Since the blur and relative scotomata interfered with her daily activities, she elected to try eplerenone, which yielded a moderate but suboptimal therapeutic response at 50 mg daily. While contemplating photodynamic therapy, in discussion with her endocrinologist, the patient opted to undergo minimally-invasive adrenalectomy. At last follow-up 3 months after surgery and 6 years after her initial presentation, she has been off eplerenone and without subretinal fluid (Fig. 2).

Fig. 2

Optical coherence tomography imaging at presentation and at last follow-up 3 months after adrenalectomy. There is a significant improvement in subretinal fluid in both eyes, though outer retinal irregularity remains.

Discussion

CSCR has previously been associated with many risk factors including exposure to excess steroid.
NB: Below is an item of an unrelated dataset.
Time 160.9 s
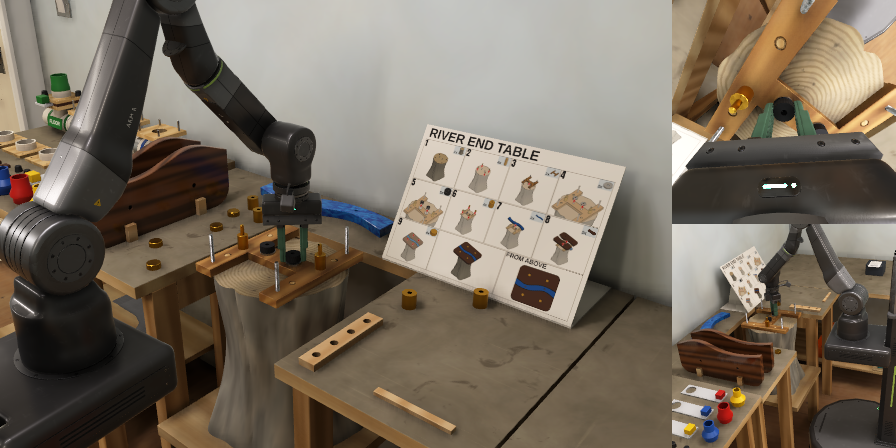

A recent study analyzing a nationally representative dataset of 35,000 patients found that patients with CSCR had a higher odds of Cushing's syndrome (OR 2.19, 95% CI 1.33 to 3.59, p = 0.002) than exposure to exogenous steroids (OR 1.14, 95% CI 1.09 to 1.19, p < 0.001) Our case highlights the importance of thorough medication reconciliation and careful consideration of comorbid conditions in patients with chronic CSCR.

In recent years, subtle endogenous hypercortisolism, termed subclinical Cushing's syndrome (SCS), has been of particular interest in the endocrinology literature because it can be a challenging diagnosis and the most appropriate management remains controversial. In general, SCS is comprised of: 1) the presence of an adrenal incidentaloma or mass, 2) biochemical confirmation of cortisol excess, and 3) no classic phenotypic manifestations of Cushing's syndrome. Since adrenal incidentaloma has an estimated prevalence of 1–8% of the population, it is quite possible that SCS is an underrecognized risk factor for CSCR.

SCS may potentiate metabolic syndrome and osteoporosis; studies have found that surgical resection of adrenal incidentalomas improve weight, blood pressure, and glucose control. Consequently, some authors recommend those with SCS-associated comorbidities be considered for resection. An important consideration in these patients is how visual comorbidity factors into intervention. In our patient's case, the recurrent CSCR, hypertension, and increased risk of metabolic syndrome were sufficient reasons to elect to have surgery.

Conclusion

In summary, SCS is a condition of subtle cortisol dysregulation that may represent an underrecognized risk factor for chronic CSCR. Further investigation is needed to determine the threshold of visual comorbidity that may influence surgical management.

Patient consent

Consent to publish the case report was not obtained. This report does not contain any personal information that could lead to the identification of the patient.